During a televised comedy special in the 1980s, a once-beloved comedian famously spoke the old witticism that the definition of insanity is “doing the same thing over and over and expecting different results.” After that, the witticism entered the mainstream and has been repeated ad nauseam. But That’s not the definition of insanity. Not even close.

Sitting alone in my office I can think of dozens of examples of people who do the same thing over and over while expecting different results, and these people are as far from the actual definition of insanity as it’s possible to be.

How many rockets exploded on the launch pad before the Saturn V successfully delivered a human being to the surface of the moon?

I think also of a small child strapped into ice skates, feet jittering on a lake of ice, firing slapshot after slapshot toward a gaping net and missing every time. But the child keeps shooting expecting that, eventually, one will go in.

My daughter failing to hold a handstand over and over. The bird watcher who walks the same woods every week in hope of seeing a rare bird that they’ve never seen. Old-timey prospectors, panning for gold.

The whole of life is repeating the same things over and over. Sometimes things work, sometimes they don’t. Doing things over and over and enjoying the unpredictable results is the reason we’re here. There’s nothing “insane” about it.

But I must admit, this week, that the flimsy bon mot around insanity has started to sound a bit more solid for one simple reason. Because I’ve been shooting Polaroid film.

The Three Fs of Polaroid Photography

This week, I discovered my own witticism. That there are three F words that encompass the whole experience of shooting Polaroid film.

The first F is a happy one. Fun!

I load a fresh pack of Polaroid 600 film into my delightfully retro Polaroid Amigo (what a name) and smile down at the small box of ‘80s tech cradled lightly in delicate hands. The expectation that I’m about to make beautiful, unpredictable, experimental (ooh, experimental – I’ve read the word in Polaroid’s press releases!) instant photos is too tantalizing.

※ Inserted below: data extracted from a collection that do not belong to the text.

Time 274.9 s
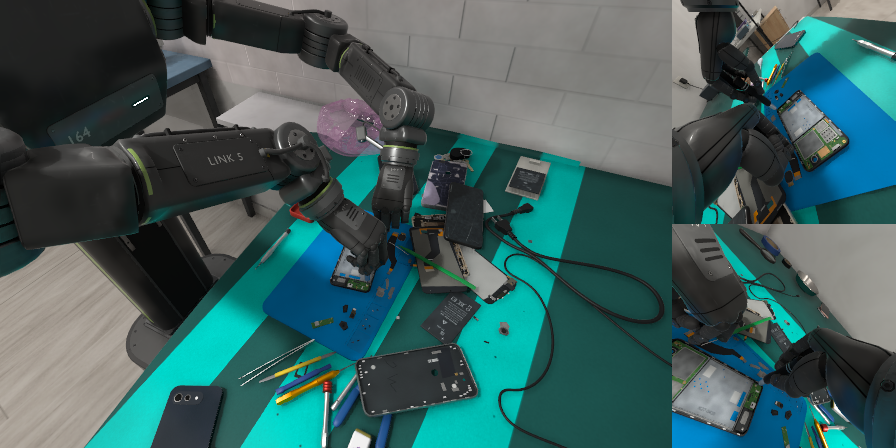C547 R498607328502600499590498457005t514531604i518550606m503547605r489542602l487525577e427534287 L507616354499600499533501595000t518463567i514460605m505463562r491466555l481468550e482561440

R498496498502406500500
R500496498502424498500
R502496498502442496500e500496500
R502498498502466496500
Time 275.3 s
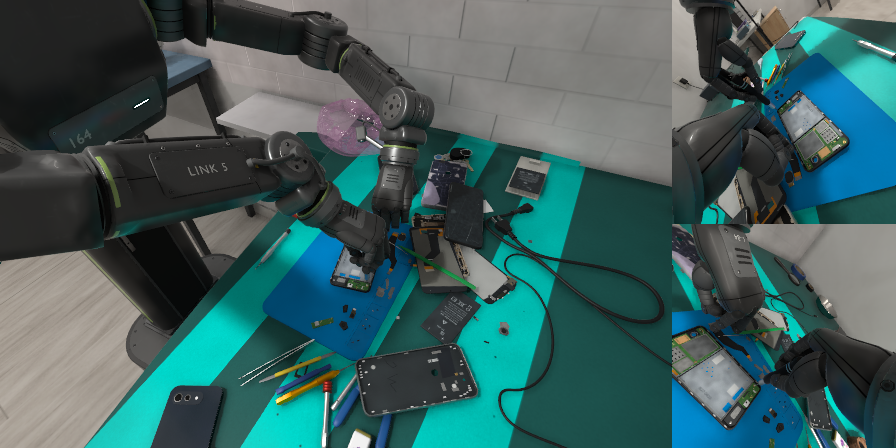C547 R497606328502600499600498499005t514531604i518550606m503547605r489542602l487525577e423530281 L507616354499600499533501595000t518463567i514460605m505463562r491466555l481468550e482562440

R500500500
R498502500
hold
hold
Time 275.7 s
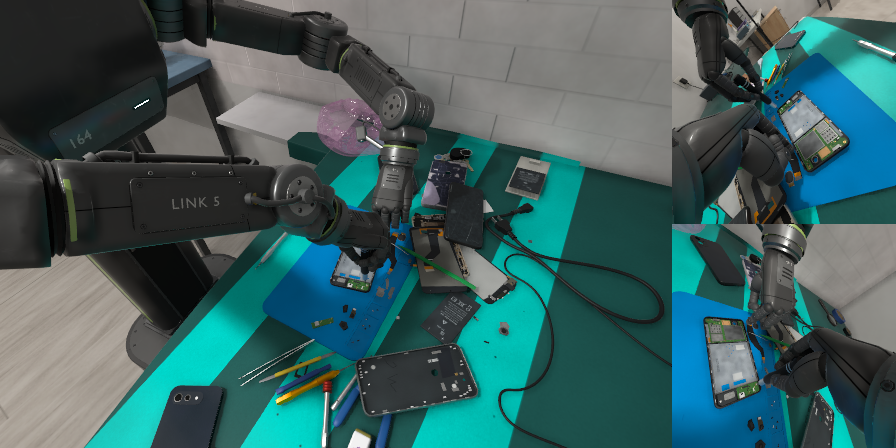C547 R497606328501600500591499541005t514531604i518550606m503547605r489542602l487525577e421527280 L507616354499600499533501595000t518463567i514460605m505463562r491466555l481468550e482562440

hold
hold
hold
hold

I wander around dumbly, my eyes crinkled, the corners of my lips lifted in a slight innocent smile. I can’t wait to take a picture.

This is the fun.

I love my daughters. They’re cute and happy and always oblige me when I ask to take their photo. Today is no different. I place my oldest on a stool by the window, where natural light streams inward upon one side of her face. It’s a basic window light portrait that I’ve shot hundreds of times in the last decade. But it’s pretty.

I frame her in the charmingly vacant viewfinder, nothing more than a square of hollow plastic passing through the camera, and press the shutter release.

The mechanical Polaroid shutter flicks open to capture the light. I hold still, and so does my daughter. She’s well-trained by years of her father using old, slow, rather dumb cameras. The shutter flicks closed, and the whirring gears of the Amigo fire to electric life.

The Polaroid photo is gripped by a metal hook deep within the belly of the camera. It’s drawn forward to the spinning compression rollers and squeezed through, the development chemical raked across the exposed photo material to create the slowly-developing instant photo.

The picture ejects smoothly from the camera, and, miraculously, a photo has been made. I gingerly take it from the camera and place it face down on the table allowing it to develop over the next twenty minutes.

During those twenty minutes I look for more photo opportunities. I shoot a shot of the family dog, now old and whitened, with strange skin growths that the vet assures us are normal and weakening hip joints that slow him down just a little. The photo ejects with the whirring clatter, and it joins its developing predecessor on the table.

A still-life of some sort of grass my wife tells me looks nice. A close-up photo of my second daughter, smiling. A shot of a retro electronic device that I love. A photo of a homemade birthday card featuring the Nintendo character, Kirby.

I’ve shot eight shots in fifteen minutes. I give the photos half a day to develop there, on the table.

When I come back to the photos later that night, the fun is over.

Now it’s time to consider those exploded rockets. Those missed slapshots. The gold a lie. The prospector lying desiccated in a river-less canyon, his only reward the corpse of his pack mule laden with bags of bad luck.

The second F is Failure.

The first shot of my first child is brutally under-exposed. The image is blurry. There’s no sharpness and zero shadow detail. It’s a terrible photo.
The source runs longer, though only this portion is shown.